So, the `cdf()` works for Archimedean copulas but not for Gaussian copulas. Maybe there is a feature not been implemented yet? Or a bug? @lrnv

2 Likes

Indeed, this is simply not implemented yet, the package is not complete at all. Should be a quick fix though, could you open an issue on the repo about it, I’ll take a look as soon as I can ?

Thanks for catching it !

1 Like

I fixed `Copulas.jl` (in the latest master commit), so that it provides a more accurate error: we rely on `Distributions.jl`’s implementation of the multivariate Gaussian and Student distributions to handle the complexity behind the Gaussian and Student copulas, and `Distributions.jl` has no multivariate Gaussian `cdf`.

Here is a Github issue for this : CDF of Multivariate Normal Distribution · Issue #260 · JuliaStats/Distributions.jl · GitHub

Also, seems relevant there : MVN cdf by blackeneth · Pull Request #114 · JuliaStats/StatsFuns.jl · GitHub

But it does not look like it is going to be fixed soon. If you find somewhere an integration routine that computes the `cdf` of a multivariate Gaussian, I am willing to include it as a temporary workaround though, until those issues are fixed in `StatsFun.jl` and `Distributions.jl`

I oppened an issue myself on Copulas.jl there : Elliptical CDF · Issue #15 · lrnv/Copulas.jl · GitHub to cross-link everything.

1 Like

Thanks for looking into the issue! I saw that you already open an issue in the repo.

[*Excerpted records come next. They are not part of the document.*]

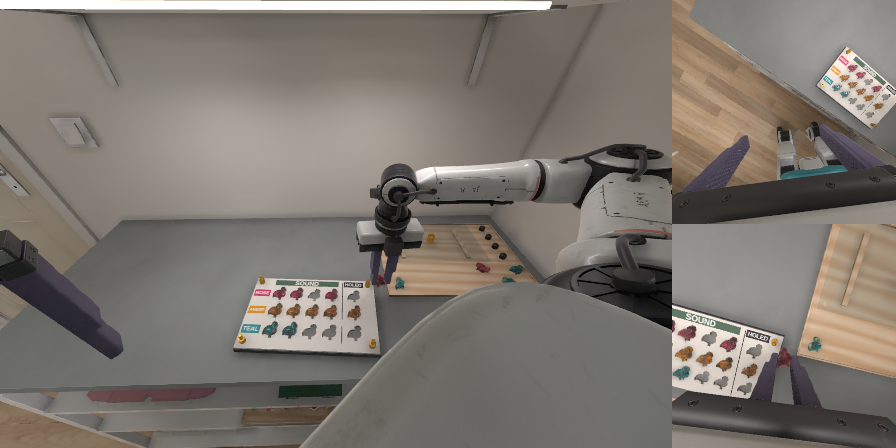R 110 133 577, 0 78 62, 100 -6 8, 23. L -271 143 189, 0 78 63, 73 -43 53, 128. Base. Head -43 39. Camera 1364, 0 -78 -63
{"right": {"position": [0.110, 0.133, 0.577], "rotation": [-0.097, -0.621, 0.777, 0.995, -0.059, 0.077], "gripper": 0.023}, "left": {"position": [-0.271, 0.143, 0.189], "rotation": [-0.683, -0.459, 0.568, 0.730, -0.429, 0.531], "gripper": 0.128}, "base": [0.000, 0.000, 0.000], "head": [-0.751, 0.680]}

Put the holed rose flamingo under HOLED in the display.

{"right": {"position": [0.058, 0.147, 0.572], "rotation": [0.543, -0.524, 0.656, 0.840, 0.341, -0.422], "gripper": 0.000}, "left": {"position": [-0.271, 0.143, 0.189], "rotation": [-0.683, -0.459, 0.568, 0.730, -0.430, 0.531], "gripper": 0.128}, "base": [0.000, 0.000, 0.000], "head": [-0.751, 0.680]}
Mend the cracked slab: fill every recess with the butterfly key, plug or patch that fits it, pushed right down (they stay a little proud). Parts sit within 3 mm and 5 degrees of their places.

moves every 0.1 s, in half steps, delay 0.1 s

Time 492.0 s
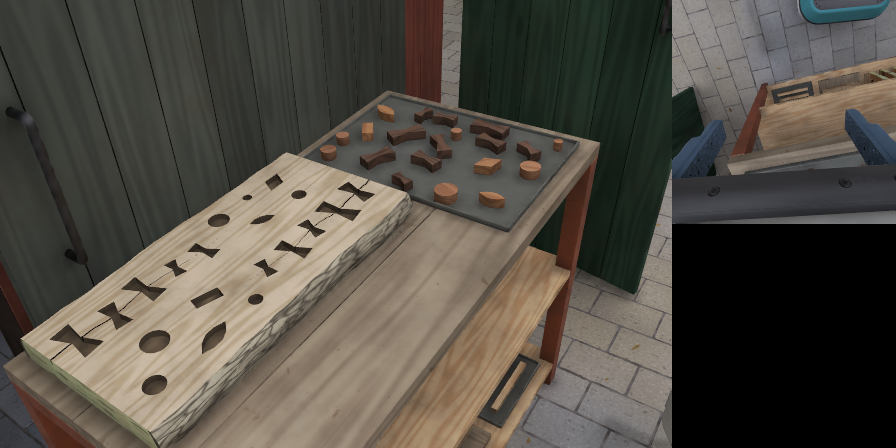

It’s somewhat surprising to know that the cdf of multivariate Gaussians has not been implemented in `Distributions.jl` and thus cannot be (more or less) easily applied by `Copulas.jl`. On the other hand, as @PharmCat mentioned in the 2nd post above, the cdf can now be calculated using packages like `MvNormalCDF.jl`. Could `Copulas.jl` use this or other packages to fix the problem?

1 Like

Hi!
Unlikely that MvNormal `cdf` will be implemented in Distributions.jl or StatsFuns.jl , this needs multidimensional integration solution. @blackeneth provide Quasi-Monte-Carlo solution as it done in MATLAB and I make package (MvNormalCDF.jl) and include some improvements. Maybe this is most robust solution now.

PS if some things needs to be implemented in MvNormalCDF - just open issue, I will try to do that

1 Like

Yes we should try with MvNormalCdf.jl. you can make a PR if you want or wait until tomorrow, I’ll do it.

1 Like

Thanks to @PharmCat’s volunteer. I have opened an issue.

If I understand correctly - anyway there is no analytical solution for this type, so if `cdf` will be implemented - it will be numerical method. Quasi-Monte-Carlo as I understand have sense in high-dimentional cases in your case any numerical method can be used.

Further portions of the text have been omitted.